Moreover, this approach to the economy is mined with risks that will ensure a repetition of our old cycle of borrowing-spending-running out of money-borrowing again. For accountants, the problem in this cycle is either borrowing, or spending, or running out of money. The problem in this cycle is actually what is not part of the cycle: the fruits of spending.

In a country with over 100 million young people, all of whom need jobs and deserve a better life than their parents had, can we afford to stop spending? Stop building high schools for girls? Stop buying nutrition kits for babies in Thar Desert and the Karakoram mountains? Stop building infrastructure and stop consuming fuel? Stop funding the BISP? Not really. In fact, on every one of these fronts, Pakistan needs to spend more, not less.

Small quanta of expenditures like the cost of the cutlery at the PM House or what is served at state dinners is not a serious area of expenditure. It is noble to seek to rationalise and reduce lavish spending by our rulers, but it is not a serious part of economic decision-making. Austerity is about cutting spending in big-ticket areas.

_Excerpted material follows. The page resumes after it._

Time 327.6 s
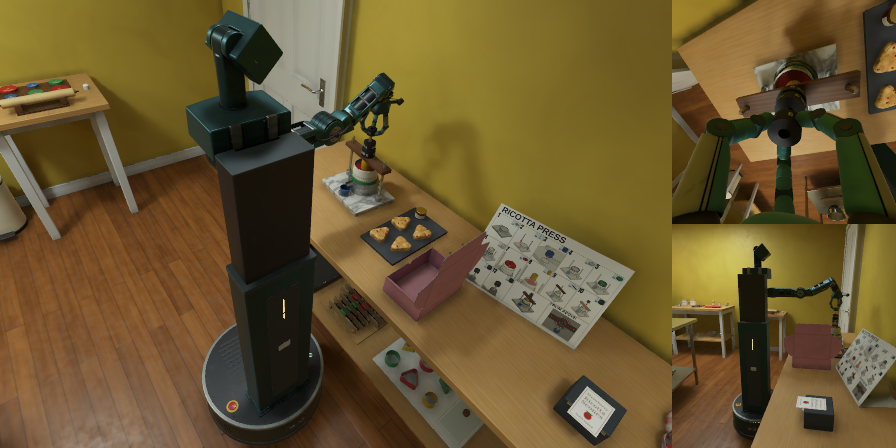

In Pakistan, austerity basically means only one thing: cutting the Public Sector Development Programme (and the annual development plans of the provinces). In the 2017-18 annual budget, the total value of only CPEC-related PSDP spending is over Rs187 billion, the vast majority of which is highways. There is non-CPEC spending in the PSDP too.

But the question that we must ponder while considering or tightening Pakistan’s belt is what it would do to the country. The short answer? It would kill growth. In ‘The Growth Delusion’, David Pilling argues that growth is the wrong goal. He may be right as far as over-the-hill economies in the West are concerned, but Pakistan is among the youngest countries on the planet and has never grown at the same rate as India or China. We can eschew growth after we have grown and exhausted our potential for growth, not before.

The knock-on effects of lower public sector spending are suicidal on their own. To lower it in areas like infrastructure is doubly dangerous. But to lower it on the infrastructure that Pakistan has agreed to build in partnership with China is the triple threat. Pakistan’s only reliable strategic partner should never be left wondering what we are doing. The bottom line? We cannot treat Pakistan’s economic crisis like an accounting problem.

Stephanie Kelton, the most important voice among proponents of the Modern Monetary Theory (MMT), argues that when a “government tightens its belt, it lightens its (own) load… shifting the relative burden onto (ordinary people)”. Her solution is mission-oriented budgeting: which ignores the balance between expenditure and revenue.

Can Pakistan afford such radical thinking? Maybe not. Pakistan’s national sovereignty is already depleted. But what stops the PTI from making the sensible decision to install top-shelf talent in the most important jobs in the country? The options for what Pakistan can do immediately are extremely limited. But options for how economic policy is made from now on are not. Is the PTI in 2018 is just another version of the PPP in 2008 and the PML-N in 2013? Five jobs will tell us the answer: the chairperson of BOI, the chairperson of the SECP, the chairperson of the FBR, the deputy chairperson of the Planning Commission, and the finance secretary.

If all the PTI can manage is another gang of retired old men, or nearing retirement DMG/PAS officers, Pakistan is heading for another turn on its debt merry-go round. We will begin to learn very soon if Imran Khan is serious about his agenda for reform.

The writer is an analyst and commentator.